P-HRTF: Efficient Personalized HRTF Computation for High-Fidelity Spatial Sound

Project Website

Published in Proceedings of the 2014 IEEE International Symposium on Mixed and Augmented Reality (ISMAR), pages 53-61

Accurate rendering of 3D spatial audio for interactive virtual auditory displays requires the use of personalized head related transfer functions (HRTFs). We present a new approach to compute personalized HRTFs for any individual based on combining state-of-the-art image-based 3D modeling with an efficient numerical simulation pipeline. Our 3D modeling framework enables capture of the listener's head and torso using consumer-grade digital cameras to estimate a high resolution non-parametric surface representation of the head, including extended vicinity of the listener's ear. We leverage sparse structure from motion and dense surface reconstruction techniques to generate a 3D mesh. This mesh is used as input to a numeric sound propagation solver which uses acoustic reciprocity along with Kirchhoff surface integral representation to efficiently compute the personalized HRTF of an individual. The overall computation takes tens of minutes on multi-core desktop machine. We have used our approach to compute personalized HRTFs of few individuals and present preliminary evaluation. To the best of our knowledge, this is the first commodity technique that can be used to compute personalized HRTFs in a lab or home setting.

Binaural Audio Processing: Application in Localization and Model for Synthesis

Code and Documentation

Human hearing is binaural (two ears).
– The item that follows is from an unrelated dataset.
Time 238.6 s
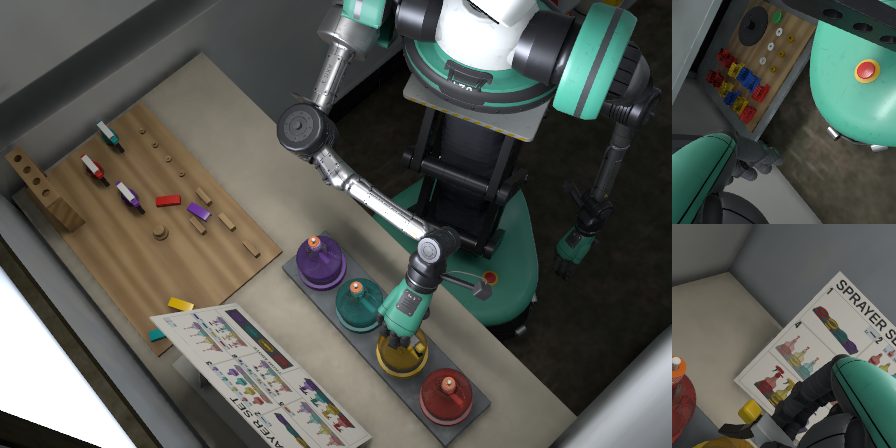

The field of Binaural Audio Processing focuses on sound processing and perception from this perspective. It finds applications in diverse areas, including perception, 3D sound, and virtual reality.
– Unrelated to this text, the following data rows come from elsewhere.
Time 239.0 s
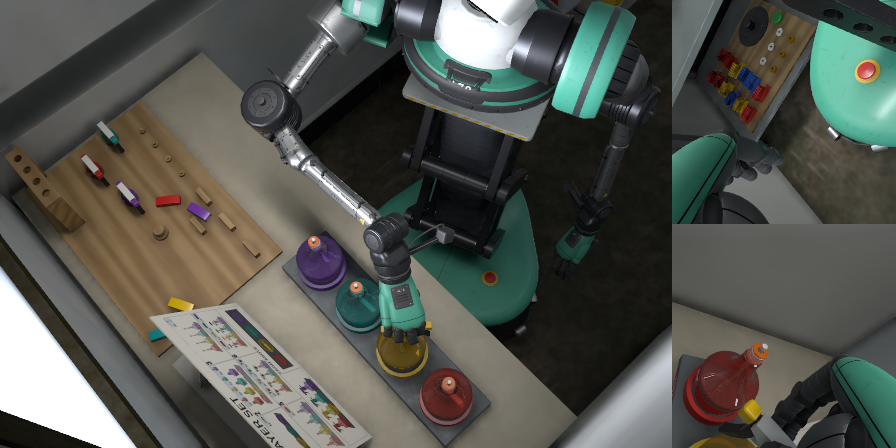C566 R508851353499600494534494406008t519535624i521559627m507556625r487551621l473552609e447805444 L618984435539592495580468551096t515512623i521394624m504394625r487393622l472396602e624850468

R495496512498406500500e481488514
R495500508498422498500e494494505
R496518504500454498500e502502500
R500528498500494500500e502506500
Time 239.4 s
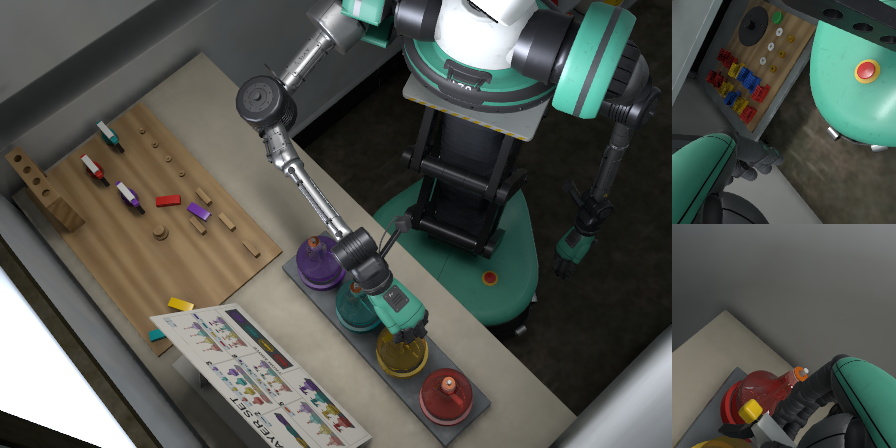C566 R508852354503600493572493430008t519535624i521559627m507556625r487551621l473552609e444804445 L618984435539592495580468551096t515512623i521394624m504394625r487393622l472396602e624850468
For my final year project at IITB I focused on application in perception and 3D sound, implementing systems that performed Localization and Binaural Audio Synthesis (Audio Spatialization).

Localization

Humans are capable of Sound Localization, that is, finding the relative location of a sound source using only auditory information. Much research in this area focuses on how to create systems that can localize sounds as well. Using one such technique described in Duda and Chau's paper, I implemented a system that looks for monaural as well as binaural features introduced to a sound's spectrum by the Head-Related Transfer Function (HRTF) in order to estimate the sound source's location. . The KEMAR HRTF data obtained at the MIT media lab was used for this purpose.

Binaural Synthesis

Another application of Binaural Processing is in the area of binaural synthesis and 3D sound. Since binaural hearing allows us to perceive the relative location of a sound, models can be created that do the same artificially. Using such models, any sound can be modified to appear as if coming from a certain direction (binaural synthesis). I implemented a configurable model for binaural synthesis described in Brown and Duda's paper. While convolution with HRTFs is one of the simplest ways to spatialize audio and is regularly used in many applications including virtual reality, actual HRTF data is bulky and impractical to use. Furthermore, HRTFs vary from person to person, depending on physical attributes such as head size. Thus, using a generalized HRTF model or data set isn't as effective as using personalized HRTFs. A configurable model can be adjusted for a person's physical attributes and this can lead to better audio spatialization.